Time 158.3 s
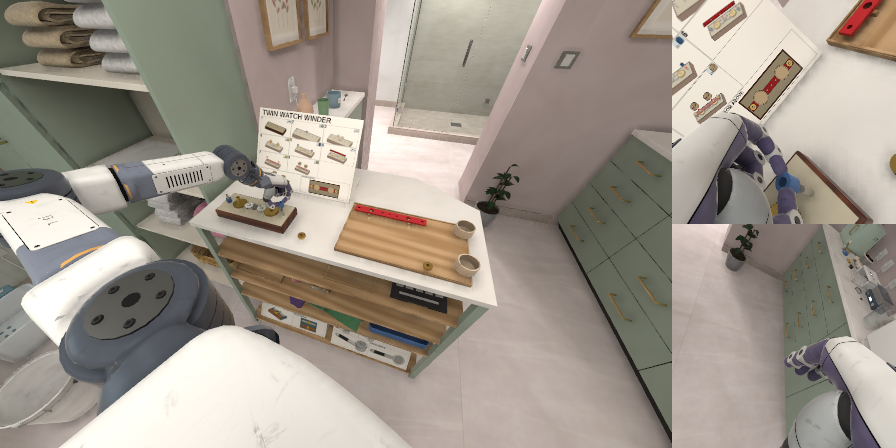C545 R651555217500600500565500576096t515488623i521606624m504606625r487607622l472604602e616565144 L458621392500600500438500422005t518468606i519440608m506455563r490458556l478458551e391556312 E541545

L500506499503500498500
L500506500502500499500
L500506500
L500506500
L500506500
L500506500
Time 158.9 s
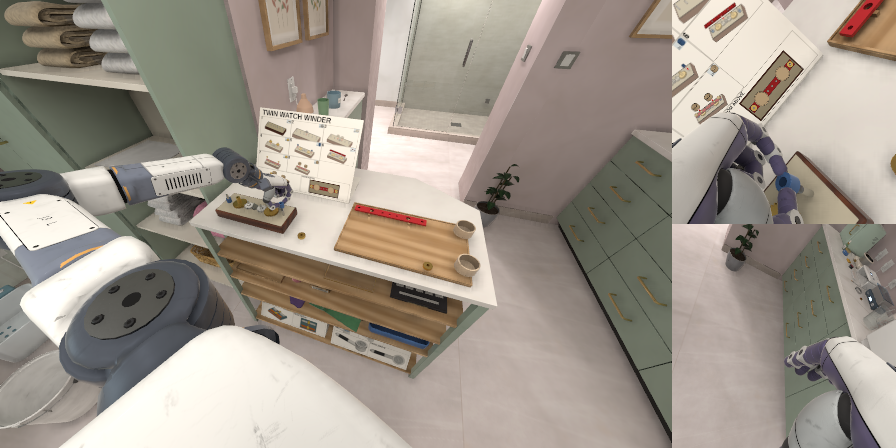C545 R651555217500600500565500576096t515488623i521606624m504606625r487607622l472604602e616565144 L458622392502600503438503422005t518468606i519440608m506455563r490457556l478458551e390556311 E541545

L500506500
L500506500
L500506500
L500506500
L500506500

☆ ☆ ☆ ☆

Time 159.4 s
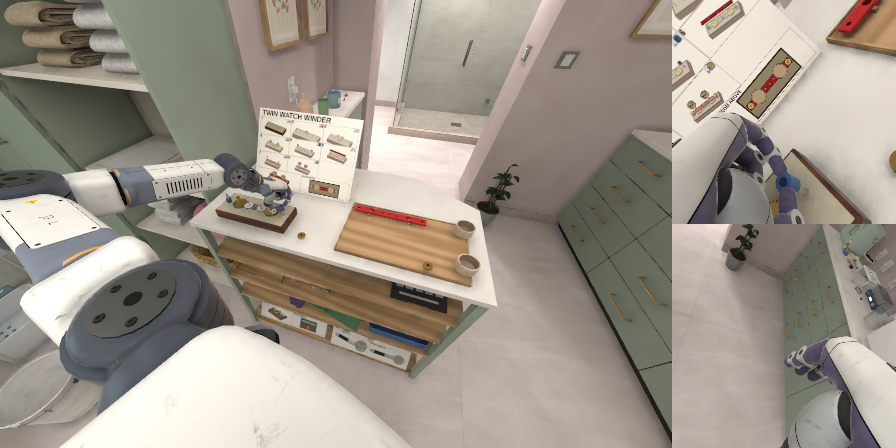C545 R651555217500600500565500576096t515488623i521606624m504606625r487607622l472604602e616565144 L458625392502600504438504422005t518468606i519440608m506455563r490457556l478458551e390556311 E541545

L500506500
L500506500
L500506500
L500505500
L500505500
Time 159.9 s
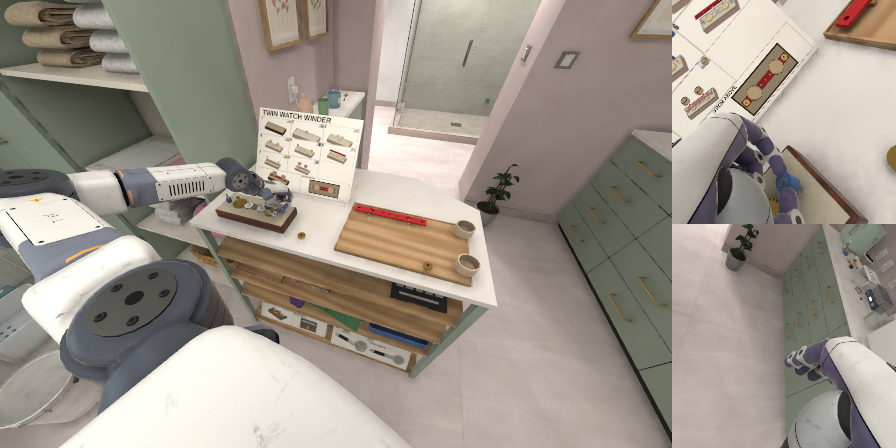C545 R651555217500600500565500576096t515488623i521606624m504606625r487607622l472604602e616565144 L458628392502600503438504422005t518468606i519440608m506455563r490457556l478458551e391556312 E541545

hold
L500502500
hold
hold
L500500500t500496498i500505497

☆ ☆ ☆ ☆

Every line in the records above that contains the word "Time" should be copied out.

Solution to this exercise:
Time 158.3 s
Time 158.9 s
Time 159.4 s
Time 159.9 s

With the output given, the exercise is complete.